AG Köln – Az.: 137 C 469/18 – Urteil vom 19.12.2019

1. Das Versäumnisurteil vom 23.05.2019 wird aufgehoben und insgesamt wie folgt neu gefasst.

2. Die Beklagte wird verurteilt, an den Kläger 675,00 € zzgl. Zinsen in Höhe von 5 Prozentpunkten über dem jeweiligen Basiszinssatz seit dem 31.08.2018 zu zahlen.

3. Die Beklagte wird darüber hinaus verurteilt, an den Kläger vorgerichtliche Rechtsanwaltskosten in Höhe von 147,56 € zu zahlen.

4. Im Übrigen wird die Klage abgewiesen.

5. Die Kosten des Rechtsstreits trägt die Beklagte zu ¾, der Kläger zu ¼.

6. Das Urteil ist vorläufig vollstreckbar.
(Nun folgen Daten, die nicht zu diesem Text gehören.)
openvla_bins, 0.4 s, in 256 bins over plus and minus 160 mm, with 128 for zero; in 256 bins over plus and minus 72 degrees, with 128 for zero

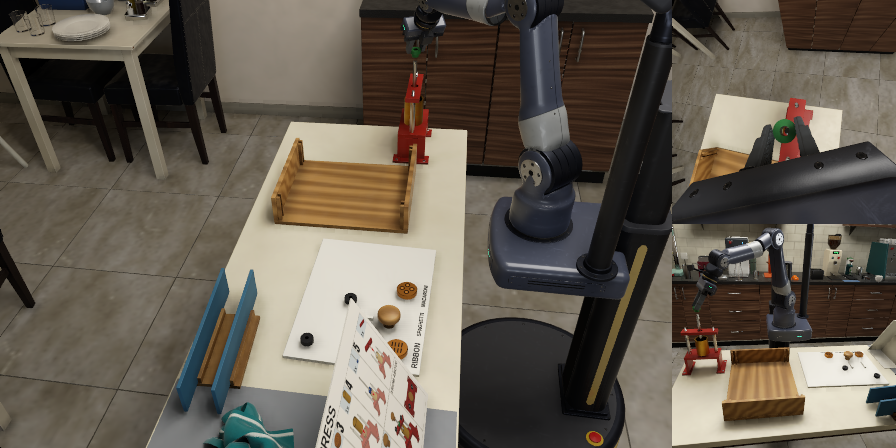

Die Parteien können die Zwangsvollstreckung durch Sicherheitsleistung in Höhe von 110 % des vollstreckbaren Betrages abwenden, wenn nicht zuvor die jeweils andere Partei Sicherheit in Höhe von 110 % des zu vollstreckenden Betrages leistet.

Tatbestand

Mit der am 04.10.2018 bei dem Amtsgericht Köln eingegangenen Klage macht der Kläger – teilweise aus abgetretenem Recht seiner Frau – gegen die Beklagte Ersatzansprüche aus Lustbeförderungsvertrag geltend.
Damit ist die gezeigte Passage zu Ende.